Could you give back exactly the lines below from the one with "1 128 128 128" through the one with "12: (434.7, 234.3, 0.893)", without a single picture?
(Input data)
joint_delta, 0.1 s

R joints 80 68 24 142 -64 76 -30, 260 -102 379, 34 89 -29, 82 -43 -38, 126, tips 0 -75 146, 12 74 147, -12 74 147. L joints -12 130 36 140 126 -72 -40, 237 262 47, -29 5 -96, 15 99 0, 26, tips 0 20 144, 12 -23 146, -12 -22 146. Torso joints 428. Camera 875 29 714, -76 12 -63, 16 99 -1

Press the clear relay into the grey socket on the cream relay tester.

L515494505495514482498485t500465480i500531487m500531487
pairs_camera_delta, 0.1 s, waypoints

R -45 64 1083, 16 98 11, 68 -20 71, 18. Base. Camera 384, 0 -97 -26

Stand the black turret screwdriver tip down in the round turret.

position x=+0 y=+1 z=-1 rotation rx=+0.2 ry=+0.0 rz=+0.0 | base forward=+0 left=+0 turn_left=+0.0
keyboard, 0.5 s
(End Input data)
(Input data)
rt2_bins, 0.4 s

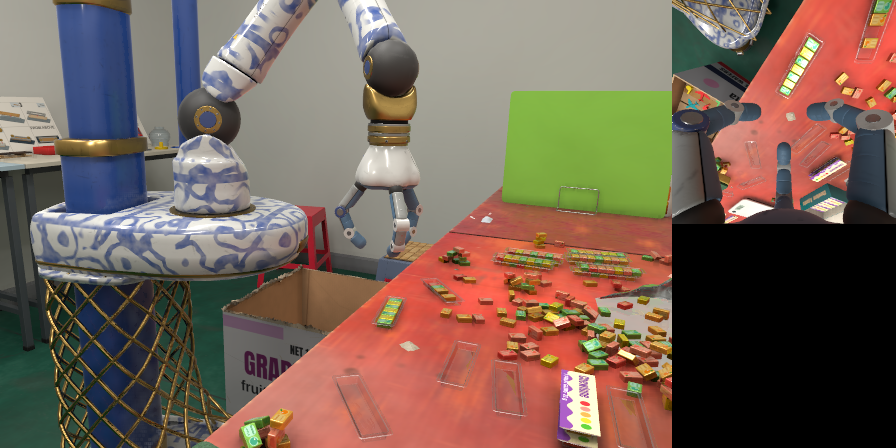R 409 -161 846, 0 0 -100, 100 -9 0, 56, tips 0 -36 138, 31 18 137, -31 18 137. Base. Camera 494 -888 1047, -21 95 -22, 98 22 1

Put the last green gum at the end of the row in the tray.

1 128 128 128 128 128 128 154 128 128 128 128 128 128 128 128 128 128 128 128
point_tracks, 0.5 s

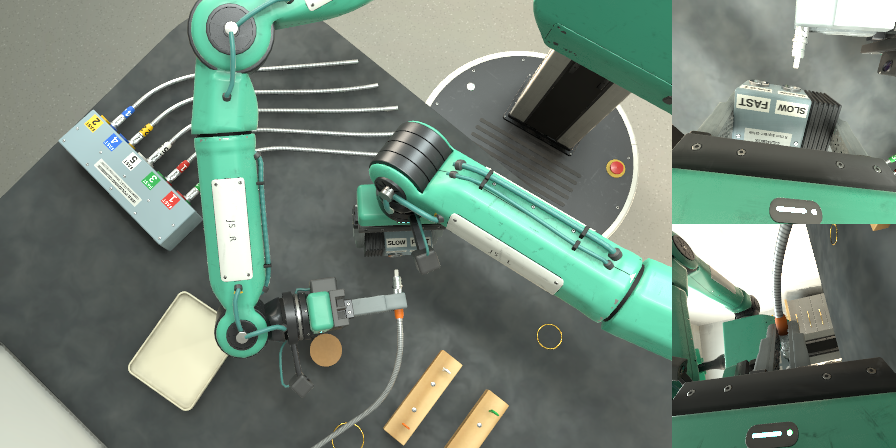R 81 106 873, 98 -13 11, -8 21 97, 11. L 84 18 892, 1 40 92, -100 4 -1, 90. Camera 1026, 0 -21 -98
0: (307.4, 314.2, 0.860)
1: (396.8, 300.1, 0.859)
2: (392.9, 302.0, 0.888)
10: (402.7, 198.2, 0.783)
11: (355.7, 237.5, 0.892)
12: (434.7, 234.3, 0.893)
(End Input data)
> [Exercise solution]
1 128 128 128 128 128 128 154 128 128 128 128 128 128 128 128 128 128 128 128
point_tracks, 0.5 s

R 81 106 873, 98 -13 11, -8 21 97, 11. L 84 18 892, 1 40 92, -100 4 -1, 90. Camera 1026, 0 -21 -98
0: (307.4, 314.2, 0.860)
1: (396.8, 300.1, 0.859)
2: (392.9, 302.0, 0.888)
10: (402.7, 198.2, 0.783)
11: (355.7, 237.5, 0.892)
12: (434.7, 234.3, 0.893)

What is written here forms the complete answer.